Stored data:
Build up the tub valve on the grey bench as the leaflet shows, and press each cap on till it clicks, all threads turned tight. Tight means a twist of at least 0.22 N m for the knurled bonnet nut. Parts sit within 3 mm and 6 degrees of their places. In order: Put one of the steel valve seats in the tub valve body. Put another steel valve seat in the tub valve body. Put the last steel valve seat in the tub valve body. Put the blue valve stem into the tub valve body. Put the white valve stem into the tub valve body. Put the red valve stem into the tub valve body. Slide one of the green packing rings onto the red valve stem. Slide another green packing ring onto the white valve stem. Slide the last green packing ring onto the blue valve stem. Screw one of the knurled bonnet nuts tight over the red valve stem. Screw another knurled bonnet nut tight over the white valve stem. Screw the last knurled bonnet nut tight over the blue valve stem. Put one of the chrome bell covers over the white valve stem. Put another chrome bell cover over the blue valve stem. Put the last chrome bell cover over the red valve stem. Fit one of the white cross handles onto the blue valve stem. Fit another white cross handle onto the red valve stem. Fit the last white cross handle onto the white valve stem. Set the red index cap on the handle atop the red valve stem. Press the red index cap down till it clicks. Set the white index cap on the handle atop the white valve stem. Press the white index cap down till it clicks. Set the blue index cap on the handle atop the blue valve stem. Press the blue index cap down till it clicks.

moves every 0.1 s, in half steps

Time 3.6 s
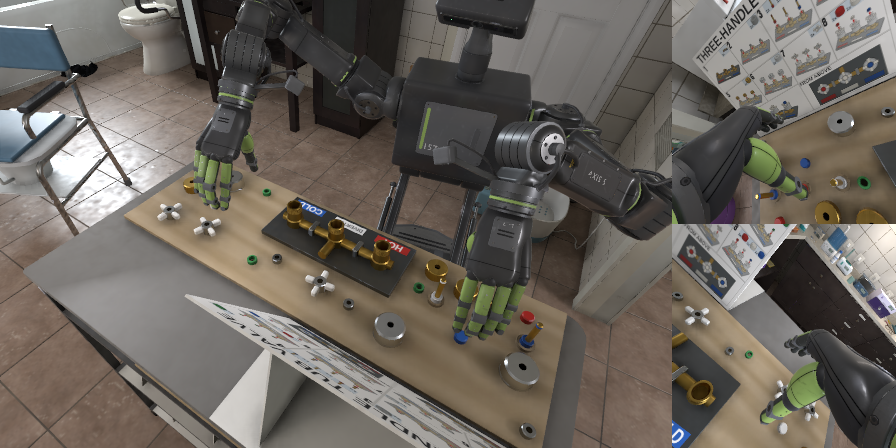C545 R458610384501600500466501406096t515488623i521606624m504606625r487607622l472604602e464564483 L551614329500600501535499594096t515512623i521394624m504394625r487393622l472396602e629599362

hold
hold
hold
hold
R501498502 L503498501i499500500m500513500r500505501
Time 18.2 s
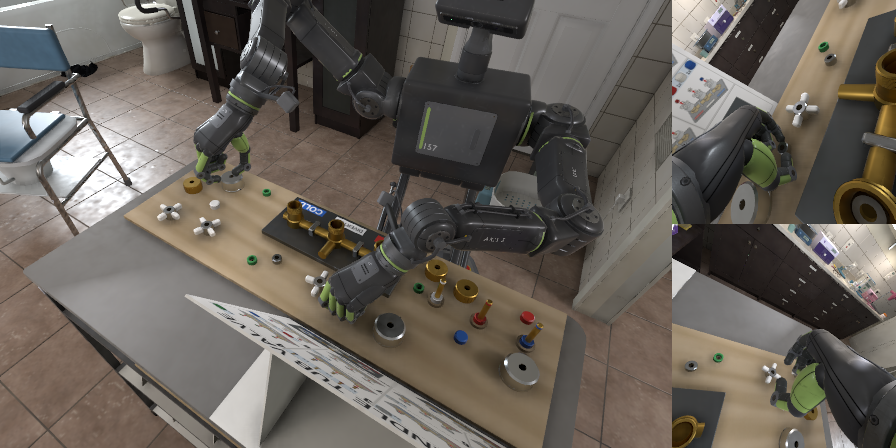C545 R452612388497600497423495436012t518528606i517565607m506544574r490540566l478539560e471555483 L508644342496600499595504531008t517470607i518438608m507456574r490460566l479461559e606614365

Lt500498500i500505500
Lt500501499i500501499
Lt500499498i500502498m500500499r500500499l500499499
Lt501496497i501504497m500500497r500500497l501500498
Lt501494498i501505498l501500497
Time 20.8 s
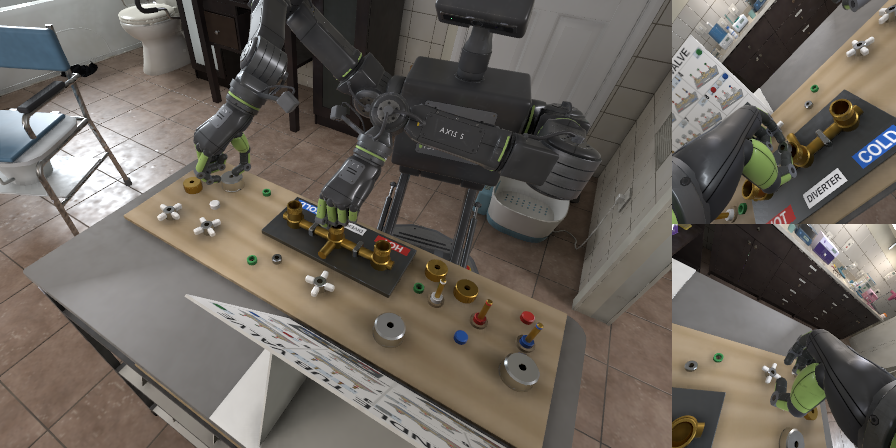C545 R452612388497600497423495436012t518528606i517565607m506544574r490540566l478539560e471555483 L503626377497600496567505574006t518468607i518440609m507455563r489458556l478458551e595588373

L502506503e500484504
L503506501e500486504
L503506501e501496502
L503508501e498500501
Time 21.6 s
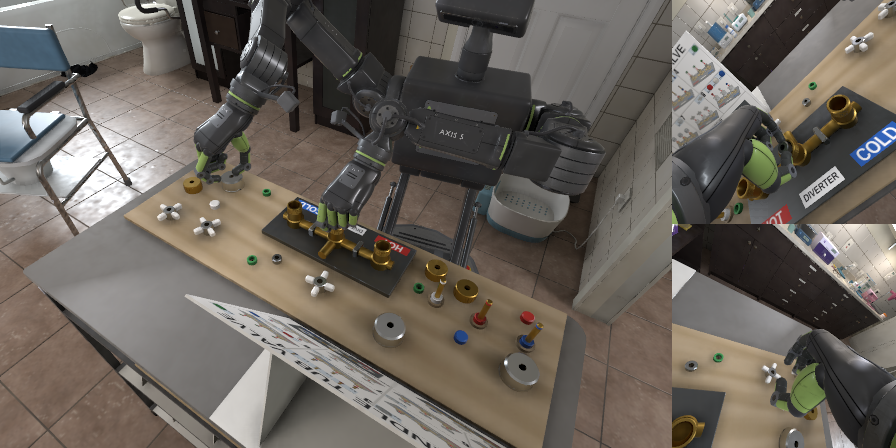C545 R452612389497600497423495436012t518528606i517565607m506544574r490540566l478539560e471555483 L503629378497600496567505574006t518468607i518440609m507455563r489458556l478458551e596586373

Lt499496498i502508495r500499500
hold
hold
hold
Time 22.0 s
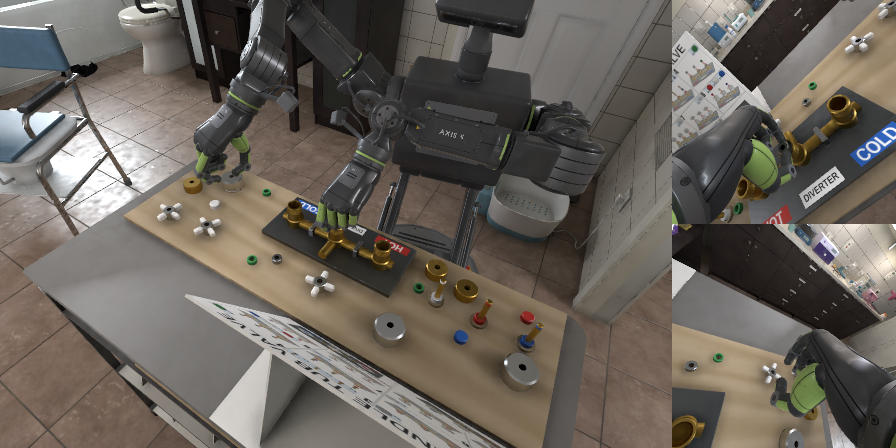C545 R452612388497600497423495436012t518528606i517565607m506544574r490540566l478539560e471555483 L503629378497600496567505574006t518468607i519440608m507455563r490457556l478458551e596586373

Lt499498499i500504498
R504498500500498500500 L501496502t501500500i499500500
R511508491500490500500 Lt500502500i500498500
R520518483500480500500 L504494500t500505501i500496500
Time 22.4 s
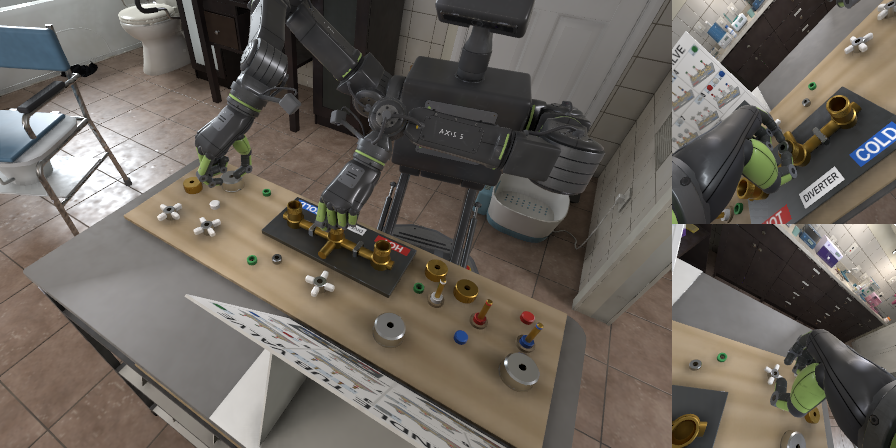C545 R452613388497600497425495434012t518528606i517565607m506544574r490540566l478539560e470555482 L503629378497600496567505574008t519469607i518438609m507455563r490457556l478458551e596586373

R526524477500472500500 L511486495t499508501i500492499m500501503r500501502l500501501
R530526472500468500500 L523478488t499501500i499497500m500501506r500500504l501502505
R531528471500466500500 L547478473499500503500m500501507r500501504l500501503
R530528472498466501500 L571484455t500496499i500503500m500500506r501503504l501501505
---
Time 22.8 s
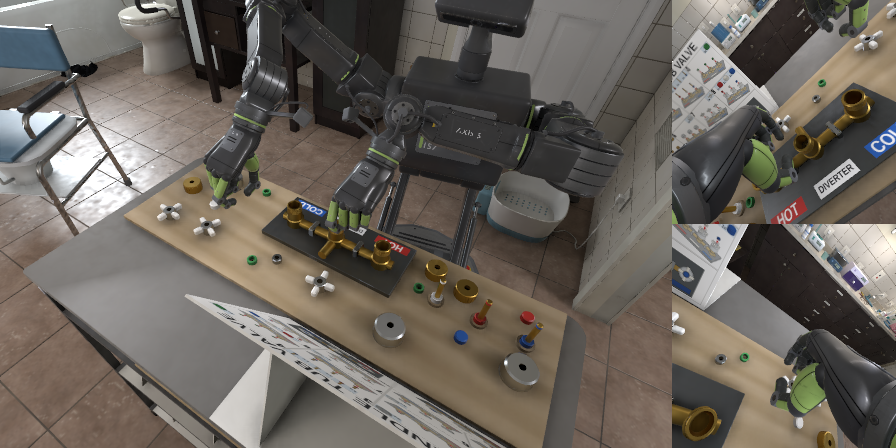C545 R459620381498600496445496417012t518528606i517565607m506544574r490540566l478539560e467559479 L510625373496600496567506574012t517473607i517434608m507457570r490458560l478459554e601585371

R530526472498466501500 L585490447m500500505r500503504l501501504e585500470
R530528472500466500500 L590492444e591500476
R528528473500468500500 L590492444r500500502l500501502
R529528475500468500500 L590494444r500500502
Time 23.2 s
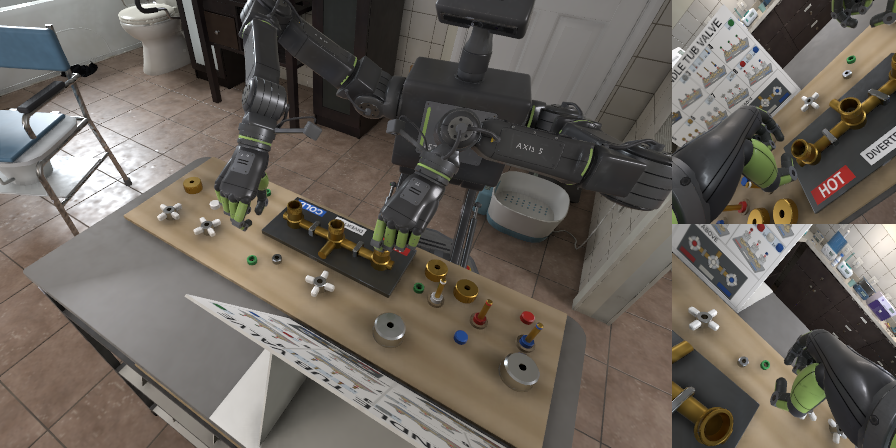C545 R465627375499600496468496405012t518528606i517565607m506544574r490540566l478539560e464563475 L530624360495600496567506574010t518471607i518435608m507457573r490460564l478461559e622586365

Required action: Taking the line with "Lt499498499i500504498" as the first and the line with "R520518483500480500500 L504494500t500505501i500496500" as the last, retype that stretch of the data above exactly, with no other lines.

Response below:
Lt499498499i500504498
R504498500500498500500 L501496502t501500500i499500500
R511508491500490500500 Lt500502500i500498500
R520518483500480500500 L504494500t500505501i500496500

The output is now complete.